The scaling factors to generate U and V from (B′−Y) and (R′−Y) were derived due to overmodulation considerations during transmission. If the full range of (B′−Y) and (R′−Y) were used, the modulated chrominance levels would exceed what the monochrome transmitters were capable of supporting. Experimentation determined that modulated subcarrier amplitudes of 20% of the Y signal amplitude could be permitted above white and below black. The scaling factors were then selected so that the maximum level of 75% color would be at the white level.

I and Q were initially selected since they more closely related to the variation of color acuity than U and V. The color response of the eye decreases as the size of viewed objects decreases. Small objects, occupying frequencies of 1.3–2.0   MHz, provide little color sensation. Medium objects, occupying the 0.6–1.3   MHz frequency range, are acceptable if reproduced along the orange-cyan axis. Larger objects, occupying the 0–0.6   MHz frequency range, require full three-color reproduction.

The I and Q bandwidths were chosen accordingly, and the preferred color reproduction axis was obtained by rotating the U and V axes by 33°. The Q component, representing the green-purple color axis, was band-limited to about 0.6   MHz. The I component, representing the orange-cyan color axis, was band-limited to about 1.3   MHz.

Another advantage of limiting the I and Q bandwidths to 1.3   MHz and 0.6   MHz, respectively, is to minimize crosstalk due to asymmetrical sidebands as a result of lowpass filtering the composite video signal to about 4.2   MHz. Q is a double sideband signal; however, I is asymmetrical, bringing up the possibility of crosstalk between I and Q. The symmetry of Q avoids crosstalk into I; since Q is bandwidth limited to 0.6   MHz, I crosstalk falls outside the Q bandwidth.

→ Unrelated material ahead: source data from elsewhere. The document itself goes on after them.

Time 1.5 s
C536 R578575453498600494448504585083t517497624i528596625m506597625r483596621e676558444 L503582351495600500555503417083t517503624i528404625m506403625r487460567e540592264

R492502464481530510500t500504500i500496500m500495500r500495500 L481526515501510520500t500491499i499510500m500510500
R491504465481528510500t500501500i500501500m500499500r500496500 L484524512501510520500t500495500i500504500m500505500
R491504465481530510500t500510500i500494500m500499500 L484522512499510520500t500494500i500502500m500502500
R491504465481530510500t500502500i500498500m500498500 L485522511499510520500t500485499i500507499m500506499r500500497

U and V, both bandwidth-limited to 1.3   MHz, are now commonly used instead of I and Q. When broadcast, UV crosstalk occurs above 0.6   MHz; however, this is not usually visible due to the limited UV bandwidths used by NTSC decoders for consumer equipment.

The UV and IQ vector diagram is shown in Figure 6.1.

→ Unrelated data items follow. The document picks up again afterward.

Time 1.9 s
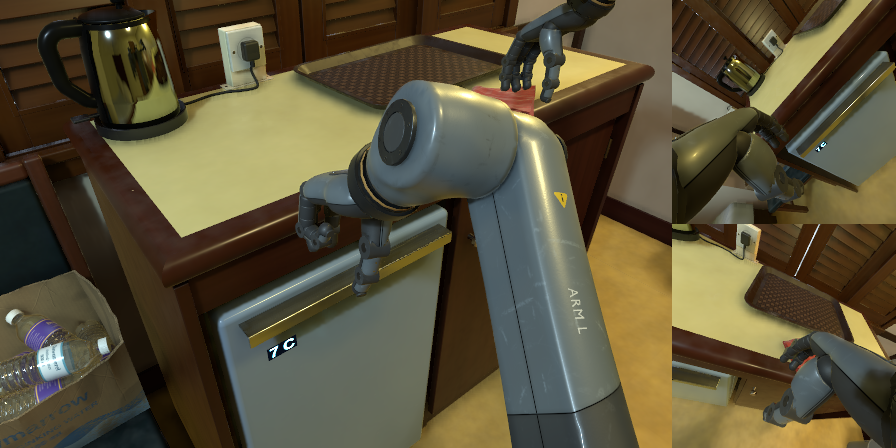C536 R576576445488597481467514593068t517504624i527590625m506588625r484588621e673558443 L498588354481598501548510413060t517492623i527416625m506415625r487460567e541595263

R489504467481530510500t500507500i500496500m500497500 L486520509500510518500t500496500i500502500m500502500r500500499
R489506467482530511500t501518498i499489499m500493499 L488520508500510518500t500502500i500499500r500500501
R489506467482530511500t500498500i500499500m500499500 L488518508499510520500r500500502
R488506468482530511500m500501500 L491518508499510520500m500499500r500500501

Figure 6.1. UV and IQ Vector Diagram for 75% Color Bars.

Color Modulation

I and Q (or U and V) are used to modulate a 3.58   MHz color subcarrier using two balanced modulators operating in phase quadrature: one modulator is driven by the subcarrier at sine phase; the other modulator is driven by the subcarrier at cosine phase.

Hue information is conveyed by the chrominance phase relative to the subcarrier. Saturation information is conveyed by chrominance amplitude. In addition, if an object has no color (such as a white, gray, or black object), the subcarrier is suppressed.

Composite Video Generation

The modulated chrominance is added to the luminance information along with appropriate horizontal and vertical sync signals, blanking information, and color burst information, to generate the composite color video waveform shown in Figure 6.2.

Figure 6.2. (M) NTSC Composite Video Signal for 75% Color Bars.

The I and Q (or U and V) information can be transmitted without loss of identity as long as the proper color subcarrier phase relationship is maintained at the encoding and decoding process. A color burst signal, consisting of nine cycles of the subcarrier frequency at a specific phase, follows most horizontal sync pulses, and provides the decoder a reference signal so as to be able to recover the I and Q (or U and V) signals properly.

NTSC Standards

Figure 6.3 shows the common designations for NTSC systems. The letter M refers to the monochrome standard for line and field rates (525/59.94), a video bandwidth of 4.2   MHz, an audio carrier frequency 4.5   MHz above the video carrier frequency, and an RF channel bandwidth of 6   MHz. NTSC refers to the technique to add color information to the monochrome signal.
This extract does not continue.